Fazit: Wenn Moderatoren ihre eigenen Ziele verfolgen – jeder von den vier wollte nämlich „zum Schuss“ kommen und durch einen solchen Triumph die anderen ausstechen – dann muss die Moderation schiefgehen. Moderatoren müssen neutral sein, nur dann können sie Sach- und Prozessebene sauber trennen.

Nun noch einige Gedanken zur Auswirkung des Duells auf das Wahlverhalten. Der erste Gedanke nach diesem Duell war bei den meisten (bei mir auch): Meine Güte, was soll ich denn da wählen? Die sind sich doch beide so etwas von ähnlich. Abweichungen gab und gibt es höchstens in einigen Verfahrensfragen und bei Nebensachen. Das ist eigentlich auch logisch, denn wer regiert, hat in Wirklichkeit nicht so viele Handlungsoptionen, wie die politische Opposition und die Medien uns weismachen wollen.
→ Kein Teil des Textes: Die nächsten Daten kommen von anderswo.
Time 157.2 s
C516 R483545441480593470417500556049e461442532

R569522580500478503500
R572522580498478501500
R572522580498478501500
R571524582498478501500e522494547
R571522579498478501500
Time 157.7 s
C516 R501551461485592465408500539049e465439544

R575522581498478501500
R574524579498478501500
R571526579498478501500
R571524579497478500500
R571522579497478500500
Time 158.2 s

Außerdem haben Merkel und Steinmeier mit ihren Mannschaften in den letzten Jahren eigentlich einen ganz guten Job gemacht. Natürlich, nicht alles war immer richtig. Aber das ist doch normal. Das Regierungsgeschäft ist hochkomplex, da passieren auch Fehler. Und wenn ich mir jetzt vorstelle, dass der Vorstand eines Unternehmens zufriedenstellend arbeitet, dann wird er doch auch nicht abgelöst. Jeder Eigentümer (Souverän) ist doch froh, wenn die Dinge positiv laufen. Wenn das eine oder andere zu beanstanden ist, kann man sich dazu auseinandersetzen. Das passiert ja auch gegenüber der Regierung, parlamentarisch und in der Öffentlichkeit.
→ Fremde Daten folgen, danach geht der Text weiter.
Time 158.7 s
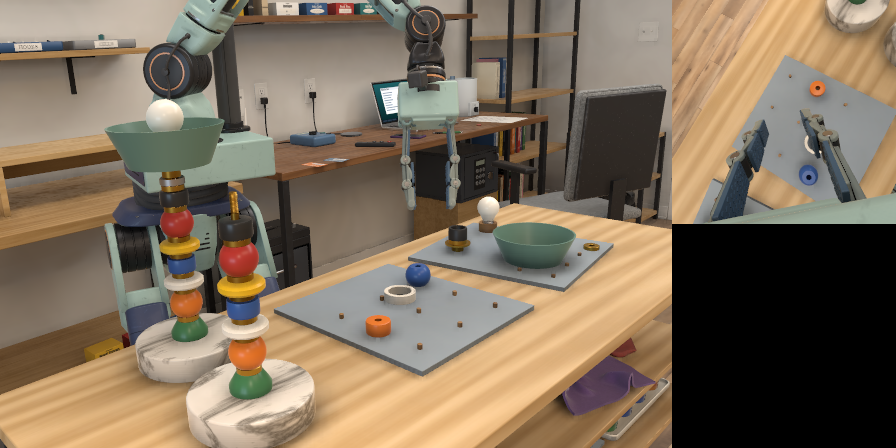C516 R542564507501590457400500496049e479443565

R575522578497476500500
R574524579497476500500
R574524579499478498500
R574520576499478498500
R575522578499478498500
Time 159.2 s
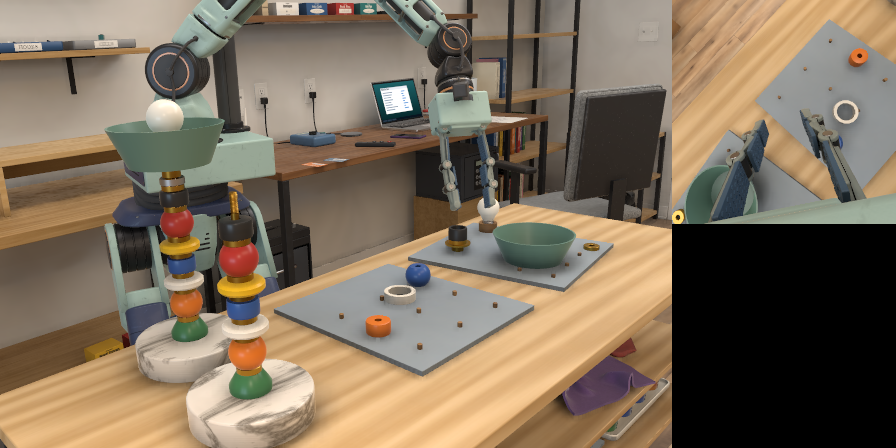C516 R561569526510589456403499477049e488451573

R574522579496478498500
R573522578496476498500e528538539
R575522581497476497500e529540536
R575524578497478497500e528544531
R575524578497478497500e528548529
Warum also müssen wir eigentlich eine andere Regierung wählen? Sie wird ja vermutlich tatsächlich anders, denn die Große Koalition steht nicht als Option auf dem Wahlzettel. Es wäre schon ein ziemlicher Zufall, wenn das Wahlergebnis wieder zur Großen Koalition führen würde. Und auch dann hätten wir es vermutlich mit einer anderen Mannschaft zu tun. Aber regiert wird von Personen, und die kann man nach unserem Wahlsystem nicht wählen. In Unternehmen wird die Führungsverantwortung konkreten Personen anvertraut, und das ist ein erfolgreiches Modell. Bei der Führung des Staates kommen Parteien ans Ruder und der Wähler muss es ihnen überlassen, wer dann konkret regiert.

Ich würde am liebsten mein Kreuz in ein Kästchen setzen, an dem steht: Die alte Regierung soll weitermachen. Ein solches Kästchen gibt es aber nicht. Wo also mache ich nun mein Kreuz?